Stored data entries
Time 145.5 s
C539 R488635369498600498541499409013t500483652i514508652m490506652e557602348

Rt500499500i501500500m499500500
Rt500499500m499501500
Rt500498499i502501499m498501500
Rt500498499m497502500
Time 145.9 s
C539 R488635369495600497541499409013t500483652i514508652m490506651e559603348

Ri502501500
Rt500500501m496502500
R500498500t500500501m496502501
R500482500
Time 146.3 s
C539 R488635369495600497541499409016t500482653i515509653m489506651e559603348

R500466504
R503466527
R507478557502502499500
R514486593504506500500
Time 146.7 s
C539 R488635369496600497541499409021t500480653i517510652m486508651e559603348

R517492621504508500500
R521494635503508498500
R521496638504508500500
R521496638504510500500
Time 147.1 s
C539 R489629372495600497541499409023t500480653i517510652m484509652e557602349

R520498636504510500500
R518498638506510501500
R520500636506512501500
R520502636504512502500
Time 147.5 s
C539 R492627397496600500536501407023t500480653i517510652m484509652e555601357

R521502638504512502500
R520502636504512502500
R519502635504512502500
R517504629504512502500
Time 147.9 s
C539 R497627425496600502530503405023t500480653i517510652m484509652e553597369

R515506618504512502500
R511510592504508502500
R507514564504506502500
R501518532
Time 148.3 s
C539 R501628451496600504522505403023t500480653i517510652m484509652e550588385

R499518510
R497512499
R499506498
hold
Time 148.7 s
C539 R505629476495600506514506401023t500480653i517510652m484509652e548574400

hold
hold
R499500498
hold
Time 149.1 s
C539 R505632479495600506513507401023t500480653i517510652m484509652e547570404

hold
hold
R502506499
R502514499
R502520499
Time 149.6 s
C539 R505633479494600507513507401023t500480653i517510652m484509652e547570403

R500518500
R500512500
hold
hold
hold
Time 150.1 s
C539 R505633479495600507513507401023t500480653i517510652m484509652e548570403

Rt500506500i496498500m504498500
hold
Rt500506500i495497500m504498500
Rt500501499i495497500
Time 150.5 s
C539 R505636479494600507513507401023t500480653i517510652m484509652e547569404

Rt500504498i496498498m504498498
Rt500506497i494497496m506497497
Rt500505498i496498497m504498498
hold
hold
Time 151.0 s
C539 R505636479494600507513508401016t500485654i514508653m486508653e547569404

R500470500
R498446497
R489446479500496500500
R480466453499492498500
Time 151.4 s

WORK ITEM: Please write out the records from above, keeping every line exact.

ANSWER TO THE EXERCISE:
Time 145.5 s
C539 R488635369498600498541499409013t500483652i514508652m490506652e557602348

Rt500499500i501500500m499500500
Rt500499500m499501500
Rt500498499i502501499m498501500
Rt500498499m497502500
Time 145.9 s
C539 R488635369495600497541499409013t500483652i514508652m490506651e559603348

Ri502501500
Rt500500501m496502500
R500498500t500500501m496502501
R500482500
Time 146.3 s
C539 R488635369495600497541499409016t500482653i515509653m489506651e559603348

R500466504
R503466527
R507478557502502499500
R514486593504506500500
Time 146.7 s
C539 R488635369496600497541499409021t500480653i517510652m486508651e559603348

R517492621504508500500
R521494635503508498500
R521496638504508500500
R521496638504510500500
Time 147.1 s
C539 R489629372495600497541499409023t500480653i517510652m484509652e557602349

R520498636504510500500
R518498638506510501500
R520500636506512501500
R520502636504512502500
Time 147.5 s
C539 R492627397496600500536501407023t500480653i517510652m484509652e555601357

R521502638504512502500
R520502636504512502500
R519502635504512502500
R517504629504512502500
Time 147.9 s
C539 R497627425496600502530503405023t500480653i517510652m484509652e553597369

R515506618504512502500
R511510592504508502500
R507514564504506502500
R501518532
Time 148.3 s
C539 R501628451496600504522505403023t500480653i517510652m484509652e550588385

R499518510
R497512499
R499506498
hold
Time 148.7 s
C539 R505629476495600506514506401023t500480653i517510652m484509652e548574400

hold
hold
R499500498
hold
Time 149.1 s
C539 R505632479495600506513507401023t500480653i517510652m484509652e547570404

hold
hold
R502506499
R502514499
R502520499
Time 149.6 s
C539 R505633479494600507513507401023t500480653i517510652m484509652e547570403

R500518500
R500512500
hold
hold
hold
Time 150.1 s
C539 R505633479495600507513507401023t500480653i517510652m484509652e548570403

Rt500506500i496498500m504498500
hold
Rt500506500i495497500m504498500
Rt500501499i495497500
Time 150.5 s
C539 R505636479494600507513507401023t500480653i517510652m484509652e547569404

Rt500504498i496498498m504498498
Rt500506497i494497496m506497497
Rt500505498i496498497m504498498
hold
hold
Time 151.0 s
C539 R505636479494600507513508401016t500485654i514508653m486508653e547569404

R500470500
R498446497
R489446479500496500500
R480466453499492498500
Time 151.4 s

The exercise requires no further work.